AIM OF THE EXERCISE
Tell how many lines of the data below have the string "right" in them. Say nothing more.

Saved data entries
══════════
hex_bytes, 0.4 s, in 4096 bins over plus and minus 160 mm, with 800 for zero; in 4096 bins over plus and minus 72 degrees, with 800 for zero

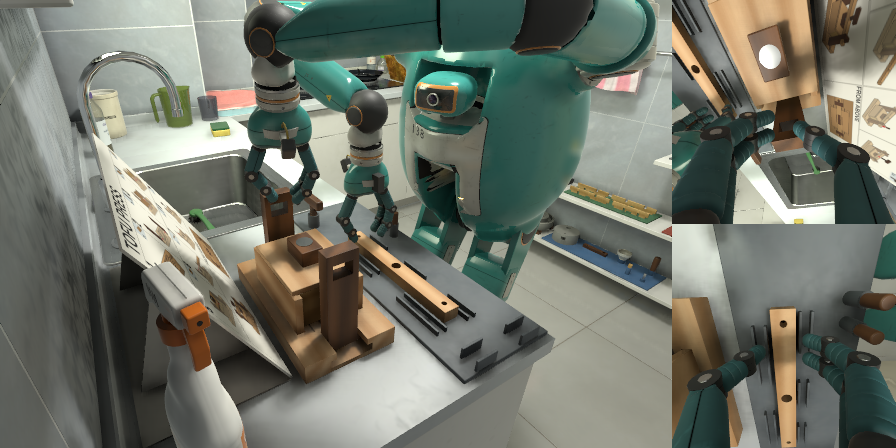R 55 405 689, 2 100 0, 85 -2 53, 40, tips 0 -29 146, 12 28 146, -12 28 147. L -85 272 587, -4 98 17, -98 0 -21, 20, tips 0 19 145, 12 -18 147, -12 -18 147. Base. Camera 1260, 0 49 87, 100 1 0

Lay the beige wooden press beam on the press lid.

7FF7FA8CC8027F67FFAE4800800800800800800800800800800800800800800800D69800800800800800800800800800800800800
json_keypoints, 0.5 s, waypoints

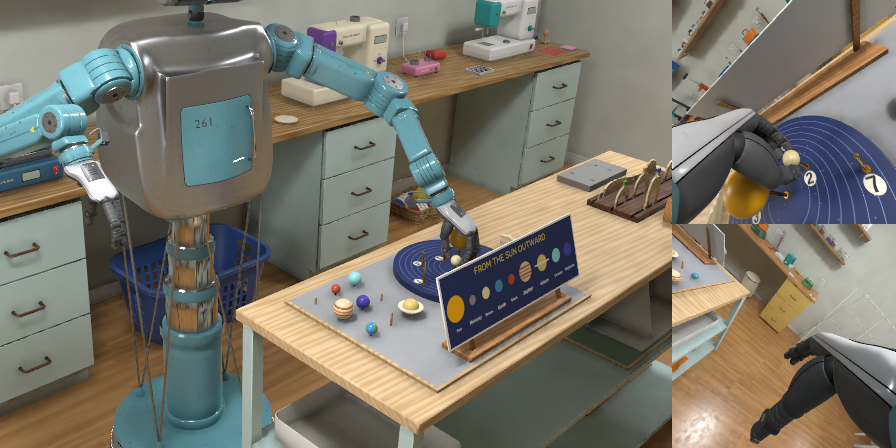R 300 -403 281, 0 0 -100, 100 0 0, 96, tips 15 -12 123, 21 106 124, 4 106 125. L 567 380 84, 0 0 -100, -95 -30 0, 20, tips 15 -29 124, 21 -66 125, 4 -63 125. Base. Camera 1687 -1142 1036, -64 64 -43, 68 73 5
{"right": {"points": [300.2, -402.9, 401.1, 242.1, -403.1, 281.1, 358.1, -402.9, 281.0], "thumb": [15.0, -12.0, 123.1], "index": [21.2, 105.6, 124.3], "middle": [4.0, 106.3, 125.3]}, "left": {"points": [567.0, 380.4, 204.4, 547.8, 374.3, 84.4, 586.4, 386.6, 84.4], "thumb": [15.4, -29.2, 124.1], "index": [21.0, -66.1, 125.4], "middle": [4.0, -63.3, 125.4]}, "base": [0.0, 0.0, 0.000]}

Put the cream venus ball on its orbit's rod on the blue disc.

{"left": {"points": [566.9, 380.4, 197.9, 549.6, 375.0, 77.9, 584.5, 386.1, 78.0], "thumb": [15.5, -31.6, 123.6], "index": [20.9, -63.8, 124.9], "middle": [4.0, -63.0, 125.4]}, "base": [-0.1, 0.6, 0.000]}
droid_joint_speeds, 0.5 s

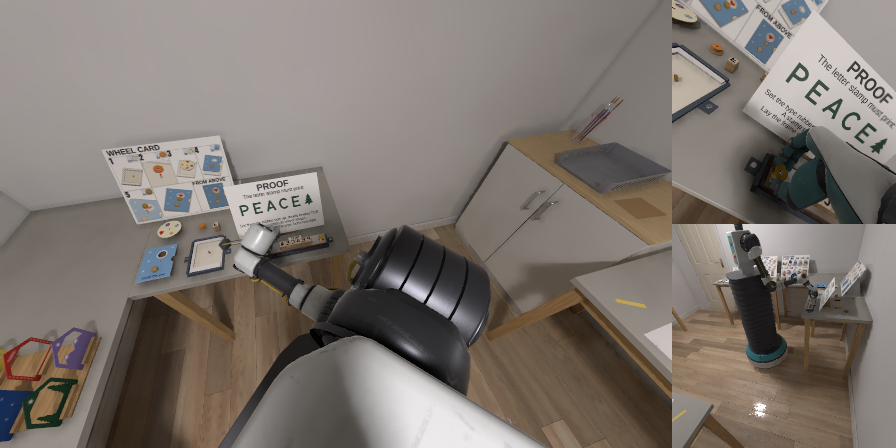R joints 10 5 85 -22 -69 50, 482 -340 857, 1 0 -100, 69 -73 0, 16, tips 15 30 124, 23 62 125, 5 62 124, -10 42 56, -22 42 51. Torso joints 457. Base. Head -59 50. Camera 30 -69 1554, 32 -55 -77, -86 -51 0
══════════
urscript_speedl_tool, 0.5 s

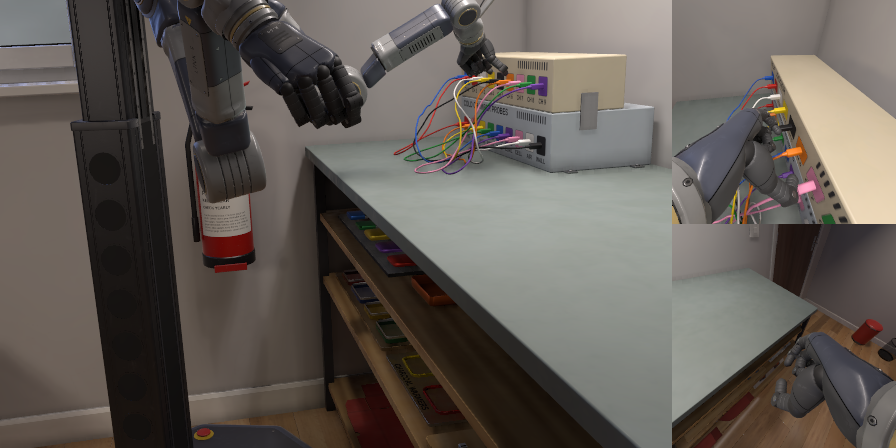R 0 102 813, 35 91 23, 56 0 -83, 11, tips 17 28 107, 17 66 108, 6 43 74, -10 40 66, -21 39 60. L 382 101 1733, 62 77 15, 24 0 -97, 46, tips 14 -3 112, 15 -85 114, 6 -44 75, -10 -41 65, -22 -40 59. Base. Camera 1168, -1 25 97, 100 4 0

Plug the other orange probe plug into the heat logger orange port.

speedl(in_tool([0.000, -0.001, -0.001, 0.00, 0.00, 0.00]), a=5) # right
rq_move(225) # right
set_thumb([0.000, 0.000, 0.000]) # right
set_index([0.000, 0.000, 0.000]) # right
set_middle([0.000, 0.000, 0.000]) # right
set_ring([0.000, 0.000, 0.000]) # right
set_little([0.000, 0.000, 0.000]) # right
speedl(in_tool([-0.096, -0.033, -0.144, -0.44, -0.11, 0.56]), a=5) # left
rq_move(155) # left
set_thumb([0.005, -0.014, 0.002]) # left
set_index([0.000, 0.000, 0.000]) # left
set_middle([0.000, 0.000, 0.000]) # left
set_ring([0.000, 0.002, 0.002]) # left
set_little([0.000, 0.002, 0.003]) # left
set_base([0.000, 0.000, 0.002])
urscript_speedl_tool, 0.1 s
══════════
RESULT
8